Bugün bölgede yürütülen mezhepçi şiddet ve zorbalık, sermayenin Ortadoğu’daki emek düşmanı rejimlerinin en önemli aracı hâline gelmiştir. Kadınların, çocukların ve emekçilerin hunharca katledildiği bu saldırılar karşısında susmak, bu zulme ortak olmaktır!”
“SAVAŞ POLİTİKALARINA KARŞI EMEKÇİLERİN BİRLİĞİ VE DAYANIŞMASI ŞARTTIR!”
Açıklamada savaş politikalarının bölgedeki halkları ve demokratik mücadeleyi hedef aldığı belirtilirken şunlar vurgulandı:

“• Emperyalist müdahaleler ve bölgesel otoriter rejimlerin baskıları, cihatçı grupların doğmasına ve güçlenmesine zemin hazırlamaktadır!
• Bu gruplar, sendikal hakları ve halkların demokratik kazanımlarını yok etmeye çalışmaktadır!
• Suriye’de Alevilere, Hristiyanlara ve diğer azınlıklara yönelik saldırılar, yalnızca bir mezhep ya da inanca değil, halkların ortak geleceğine yöneltilmiş bir tehdittir!
• Yeni rejimin göreve gelir gelmez kamu emekçilerini ihraç etmeye başlaması, kabul edilemez bir baskı politikasıdır! Türkiye’de KHK ihraçları ile benzer şekilde yürütülen bu tasfiye girişimleri, yalnızca emekçileri değil, halkın demokratik haklarını ve sosyal adaleti de hedef almaktadır. Emekçilere yönelik bu hukuksuz ihraçlara karşı, tüm emekçilerin ortak mücadelesi ve dayanışması şarttır!”
“ULUSLARARASI KAMUOYUNA ÇAĞRI: DEMOKRASİ VE İNSAN HAKLARI İÇİN ORTAK MÜCADELE!”
“Emek ve Demokrasi güçleri olarak uluslararası sendikal hareketi, demokratik kitle örgütlerini ve tüm emek ve barış güçlerini, Ortadoğu’da yaşanan bu insanlık suçlarına karşı harekete geçmeye çağırıyoruz!” ifadelerinin yer aldığı açıklama uluslararası kamuoyuna yapılan şu çağrılar ile son buldu:
“• HTŞ rejiminin baskı politikaları ve etnik temizlik uygulamaları teşhir edilmelidir!
• Ortadoğu’da laik, demokratik ve emekçilerin haklarını temel alan bir düzenin inşası için uluslararası dayanışma büyütülmelidir!

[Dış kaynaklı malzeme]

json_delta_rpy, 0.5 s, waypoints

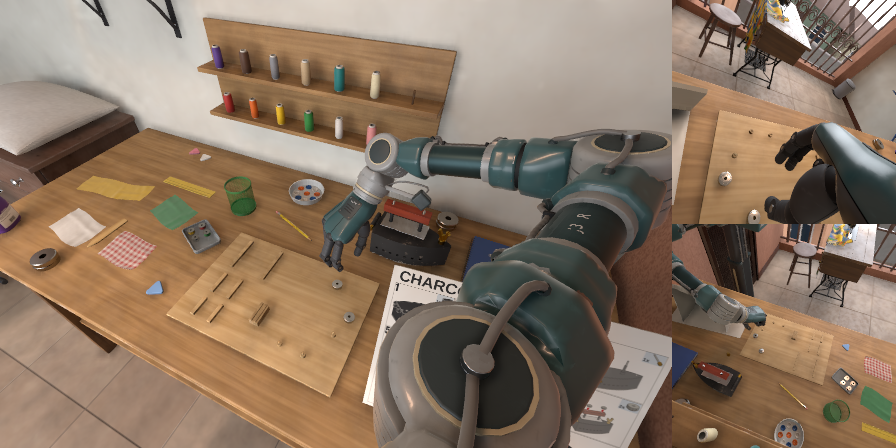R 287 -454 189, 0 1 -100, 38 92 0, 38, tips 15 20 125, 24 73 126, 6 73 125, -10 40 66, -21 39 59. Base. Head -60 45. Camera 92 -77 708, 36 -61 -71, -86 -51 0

• Suriye’deki kamu emekçilerine yönelik hukuksuz ihraçlara karşı uluslararası kamuoyu ve sendikal hareketler ortak tavır almalıdır!
Başta Birleşmiş Milletler ve uluslararası insan hakları örgütleri olmak üzere, tüm dünya emekçilerini ve halklarını, Suriye’de ve Ortadoğu genelinde yaşanan bu vahşete karşı ses çıkarmaya ve mücadeleyi büyütmeye çağırıyoruz!
Katliamların ve zulmün kanıksandığı bir dünyada insanlığımızı yitiririz. Bizler, emek ve demokrasi mücadelesi verenler olarak, bu zulme karşı susmayacak, halkların barış, eşitlik ve özgürlük mücadelesini büyütmeye devam edeceğiz!”
Okunan basın açıklamasının ardından açıklama, “Katil HTŞ, İşbirlikçi AKP” ve “Katil ABD, Ortadoğu’dan Defol!” sloganları ile son buldu.